Nous sommes une jeune biotech spécialiste de la chirurgie orthopédique de la main et du poignet, la société développe et commercialise en tant que fabricant des implants long terme et des prothèses internes. L’innovation et la qualité sont les valeurs de base de la société.

La société consacre une part très importante de son chiffre d'affaire à la recherche et au développement de nouveaux produits.

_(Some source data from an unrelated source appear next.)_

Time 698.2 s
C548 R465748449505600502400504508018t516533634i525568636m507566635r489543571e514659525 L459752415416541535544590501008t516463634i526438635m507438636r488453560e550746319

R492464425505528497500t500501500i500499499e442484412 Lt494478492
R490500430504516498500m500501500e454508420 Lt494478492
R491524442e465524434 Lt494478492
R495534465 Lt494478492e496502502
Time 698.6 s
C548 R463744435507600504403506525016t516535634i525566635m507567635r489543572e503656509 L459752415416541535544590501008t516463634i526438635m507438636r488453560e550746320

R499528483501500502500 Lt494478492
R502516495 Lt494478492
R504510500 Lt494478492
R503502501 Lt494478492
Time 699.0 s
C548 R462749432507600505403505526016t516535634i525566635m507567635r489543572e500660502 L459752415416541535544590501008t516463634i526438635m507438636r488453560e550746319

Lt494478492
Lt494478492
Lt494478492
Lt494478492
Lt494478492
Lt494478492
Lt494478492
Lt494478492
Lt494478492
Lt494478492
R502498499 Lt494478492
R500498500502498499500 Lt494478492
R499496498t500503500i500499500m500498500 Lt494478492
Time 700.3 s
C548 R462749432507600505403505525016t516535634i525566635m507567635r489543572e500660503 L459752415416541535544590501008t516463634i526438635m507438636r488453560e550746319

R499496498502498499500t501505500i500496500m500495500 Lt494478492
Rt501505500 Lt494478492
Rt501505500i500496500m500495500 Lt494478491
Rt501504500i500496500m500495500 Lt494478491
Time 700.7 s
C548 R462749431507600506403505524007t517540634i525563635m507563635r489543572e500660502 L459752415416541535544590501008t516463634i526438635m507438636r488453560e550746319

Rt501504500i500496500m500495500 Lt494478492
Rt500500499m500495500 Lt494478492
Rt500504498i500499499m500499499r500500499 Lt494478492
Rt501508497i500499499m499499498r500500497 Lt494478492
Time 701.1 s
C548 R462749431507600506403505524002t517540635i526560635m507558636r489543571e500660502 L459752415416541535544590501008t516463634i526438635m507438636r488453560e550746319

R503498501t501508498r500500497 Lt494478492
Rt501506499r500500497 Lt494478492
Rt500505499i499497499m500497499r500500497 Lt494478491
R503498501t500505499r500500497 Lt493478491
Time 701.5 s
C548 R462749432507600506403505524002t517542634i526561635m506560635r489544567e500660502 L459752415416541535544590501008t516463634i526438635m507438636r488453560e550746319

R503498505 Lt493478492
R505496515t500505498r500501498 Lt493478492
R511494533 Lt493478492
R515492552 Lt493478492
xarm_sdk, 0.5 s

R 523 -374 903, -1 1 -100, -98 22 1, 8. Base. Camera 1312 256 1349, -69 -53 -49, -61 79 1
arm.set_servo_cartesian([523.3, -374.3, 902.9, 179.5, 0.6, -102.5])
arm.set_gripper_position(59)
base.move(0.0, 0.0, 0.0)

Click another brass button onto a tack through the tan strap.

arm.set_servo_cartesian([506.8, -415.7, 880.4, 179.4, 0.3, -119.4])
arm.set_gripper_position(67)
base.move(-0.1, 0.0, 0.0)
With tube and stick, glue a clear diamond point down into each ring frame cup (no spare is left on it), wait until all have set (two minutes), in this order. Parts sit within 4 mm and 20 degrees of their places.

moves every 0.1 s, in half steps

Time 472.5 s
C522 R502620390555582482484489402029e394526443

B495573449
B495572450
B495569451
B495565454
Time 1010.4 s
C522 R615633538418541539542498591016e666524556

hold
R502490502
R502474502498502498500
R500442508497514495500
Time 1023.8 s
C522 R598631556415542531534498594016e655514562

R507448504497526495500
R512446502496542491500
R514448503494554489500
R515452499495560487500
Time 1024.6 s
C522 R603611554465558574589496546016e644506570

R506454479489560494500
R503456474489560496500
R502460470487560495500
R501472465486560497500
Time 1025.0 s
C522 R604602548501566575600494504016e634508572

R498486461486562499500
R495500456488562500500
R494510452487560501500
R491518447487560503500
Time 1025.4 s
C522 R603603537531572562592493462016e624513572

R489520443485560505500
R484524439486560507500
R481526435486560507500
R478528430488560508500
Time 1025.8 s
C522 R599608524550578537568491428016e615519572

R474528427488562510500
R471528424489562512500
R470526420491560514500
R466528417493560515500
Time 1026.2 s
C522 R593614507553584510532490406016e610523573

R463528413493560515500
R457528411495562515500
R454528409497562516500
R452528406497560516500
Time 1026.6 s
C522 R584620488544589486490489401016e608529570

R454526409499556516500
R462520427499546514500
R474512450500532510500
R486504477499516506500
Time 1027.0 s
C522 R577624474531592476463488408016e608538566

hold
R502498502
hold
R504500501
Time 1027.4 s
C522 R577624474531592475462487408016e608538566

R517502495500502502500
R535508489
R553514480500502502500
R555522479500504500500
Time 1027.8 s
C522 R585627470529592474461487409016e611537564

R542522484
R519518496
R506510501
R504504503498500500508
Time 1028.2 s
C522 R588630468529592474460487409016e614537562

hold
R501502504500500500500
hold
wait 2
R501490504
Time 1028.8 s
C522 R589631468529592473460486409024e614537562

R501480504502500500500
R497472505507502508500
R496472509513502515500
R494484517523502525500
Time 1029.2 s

Basée en Suisse à Genève ses activités couvrent le monde (Europe, Canada, USA, …)

Job description

Reporting directly to general management, you are responsible for the company’s quality policy and your missions are :

Notified Body’s relationship management (approvals, audits, ...)
Verification / Establishment of technical and design files with the R & D manager
Follow-up of process validation, cleaning, sterilization, ... with the industrialization manager
Establishment and update of biocomp and clinical data with the R & D manager
Getting and managing CE markings by implants
Preparation and follow-up of FDA files (510k and PMA), with the US consultant
Management of FDA approvals

Profile

Graduated, you have at least five years experience in leading quality projects in the Biotechnology industry, preferably at an orthopedic implant manufacturer. You have excellent knowledge of ISO 13485 standards and procedures, CE marking and 510k files.

Excellent interpersonal relationships is essential to this position. A good level in English is essential. Finally, you are pragmatic, have an entrepreneurial spirit and want to invest in a human-scale structure developing internationally.

Permanent position based in Geneva in a pleasant setting. An attractive remuneration, according to the candidate's experience, will be proposed.